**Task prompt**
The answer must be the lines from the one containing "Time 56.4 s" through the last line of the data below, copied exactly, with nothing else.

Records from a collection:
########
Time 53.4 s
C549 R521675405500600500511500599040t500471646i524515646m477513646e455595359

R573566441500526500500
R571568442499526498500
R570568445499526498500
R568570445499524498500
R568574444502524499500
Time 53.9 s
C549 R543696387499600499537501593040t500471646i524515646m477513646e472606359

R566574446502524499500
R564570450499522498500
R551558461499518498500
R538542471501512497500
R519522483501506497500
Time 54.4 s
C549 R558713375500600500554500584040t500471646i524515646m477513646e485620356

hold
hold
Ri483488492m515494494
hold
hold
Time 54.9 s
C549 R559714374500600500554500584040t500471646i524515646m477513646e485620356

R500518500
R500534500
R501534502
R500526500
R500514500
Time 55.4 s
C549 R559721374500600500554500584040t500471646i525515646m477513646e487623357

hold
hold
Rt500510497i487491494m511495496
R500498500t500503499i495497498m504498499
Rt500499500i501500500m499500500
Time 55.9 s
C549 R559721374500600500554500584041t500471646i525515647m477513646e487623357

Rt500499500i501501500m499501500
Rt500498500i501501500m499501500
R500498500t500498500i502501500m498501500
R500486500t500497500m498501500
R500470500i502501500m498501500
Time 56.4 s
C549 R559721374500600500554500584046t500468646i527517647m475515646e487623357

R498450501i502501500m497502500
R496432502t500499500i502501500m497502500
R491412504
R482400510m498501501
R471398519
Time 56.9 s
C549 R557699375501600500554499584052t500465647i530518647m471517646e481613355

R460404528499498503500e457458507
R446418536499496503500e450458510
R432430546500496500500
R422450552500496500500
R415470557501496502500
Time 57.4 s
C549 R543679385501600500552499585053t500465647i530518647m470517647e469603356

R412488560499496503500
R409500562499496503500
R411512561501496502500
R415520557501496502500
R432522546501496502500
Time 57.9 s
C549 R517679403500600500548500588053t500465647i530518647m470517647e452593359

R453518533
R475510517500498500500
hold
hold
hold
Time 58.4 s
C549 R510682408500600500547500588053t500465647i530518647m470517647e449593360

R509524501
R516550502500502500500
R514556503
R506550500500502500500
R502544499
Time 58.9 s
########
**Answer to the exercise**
Time 56.4 s
C549 R559721374500600500554500584046t500468646i527517647m475515646e487623357

R498450501i502501500m497502500
R496432502t500499500i502501500m497502500
R491412504
R482400510m498501501
R471398519
Time 56.9 s
C549 R557699375501600500554499584052t500465647i530518647m471517646e481613355

R460404528499498503500e457458507
R446418536499496503500e450458510
R432430546500496500500
R422450552500496500500
R415470557501496502500
Time 57.4 s
C549 R543679385501600500552499585053t500465647i530518647m470517647e469603356

R412488560499496503500
R409500562499496503500
R411512561501496502500
R415520557501496502500
R432522546501496502500
Time 57.9 s
C549 R517679403500600500548500588053t500465647i530518647m470517647e452593359

R453518533
R475510517500498500500
hold
hold
hold
Time 58.4 s
C549 R510682408500600500547500588053t500465647i530518647m470517647e449593360

R509524501
R516550502500502500500
R514556503
R506550500500502500500
R502544499
Time 58.9 s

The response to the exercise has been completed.